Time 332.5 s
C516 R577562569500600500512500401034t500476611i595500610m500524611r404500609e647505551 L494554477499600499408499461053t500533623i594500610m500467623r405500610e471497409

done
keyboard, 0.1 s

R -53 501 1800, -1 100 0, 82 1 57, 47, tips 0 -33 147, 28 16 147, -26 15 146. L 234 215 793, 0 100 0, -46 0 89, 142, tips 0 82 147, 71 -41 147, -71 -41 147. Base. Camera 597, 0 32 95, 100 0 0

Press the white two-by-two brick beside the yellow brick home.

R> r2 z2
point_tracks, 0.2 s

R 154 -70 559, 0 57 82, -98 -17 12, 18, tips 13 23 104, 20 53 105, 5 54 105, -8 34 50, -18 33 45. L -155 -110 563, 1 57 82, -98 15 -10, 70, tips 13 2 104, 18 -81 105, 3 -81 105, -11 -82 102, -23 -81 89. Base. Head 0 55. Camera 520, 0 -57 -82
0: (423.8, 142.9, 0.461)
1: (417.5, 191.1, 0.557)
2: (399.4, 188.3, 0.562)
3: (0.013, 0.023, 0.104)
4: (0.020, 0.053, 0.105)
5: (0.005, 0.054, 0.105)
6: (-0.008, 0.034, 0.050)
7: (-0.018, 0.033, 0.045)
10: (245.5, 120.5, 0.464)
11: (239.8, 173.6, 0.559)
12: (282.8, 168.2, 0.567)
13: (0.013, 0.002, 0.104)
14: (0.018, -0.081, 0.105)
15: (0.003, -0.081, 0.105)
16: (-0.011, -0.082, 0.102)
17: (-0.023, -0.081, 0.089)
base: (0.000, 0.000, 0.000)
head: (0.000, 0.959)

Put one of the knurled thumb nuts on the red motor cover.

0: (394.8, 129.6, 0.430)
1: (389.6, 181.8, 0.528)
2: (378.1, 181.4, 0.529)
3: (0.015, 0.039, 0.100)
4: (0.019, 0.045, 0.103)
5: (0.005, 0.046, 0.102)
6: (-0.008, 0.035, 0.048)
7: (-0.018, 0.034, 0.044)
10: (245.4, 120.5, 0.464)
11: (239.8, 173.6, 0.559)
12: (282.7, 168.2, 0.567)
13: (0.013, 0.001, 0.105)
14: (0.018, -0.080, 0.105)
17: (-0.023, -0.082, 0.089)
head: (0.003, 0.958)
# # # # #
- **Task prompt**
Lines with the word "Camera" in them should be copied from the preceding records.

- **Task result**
R -53 501 1800, -1 100 0, 82 1 57, 47, tips 0 -33 147, 28 16 147, -26 15 146. L 234 215 793, 0 100 0, -46 0 89, 142, tips 0 82 147, 71 -41 147, -71 -41 147. Base. Camera 597, 0 32 95, 100 0 0
R 154 -70 559, 0 57 82, -98 -17 12, 18, tips 13 23 104, 20 53 105, 5 54 105, -8 34 50, -18 33 45. L -155 -110 563, 1 57 82, -98 15 -10, 70, tips 13 2 104, 18 -81 105, 3 -81 105, -11 -82 102, -23 -81 89. Base. Head 0 55. Camera 520, 0 -57 -82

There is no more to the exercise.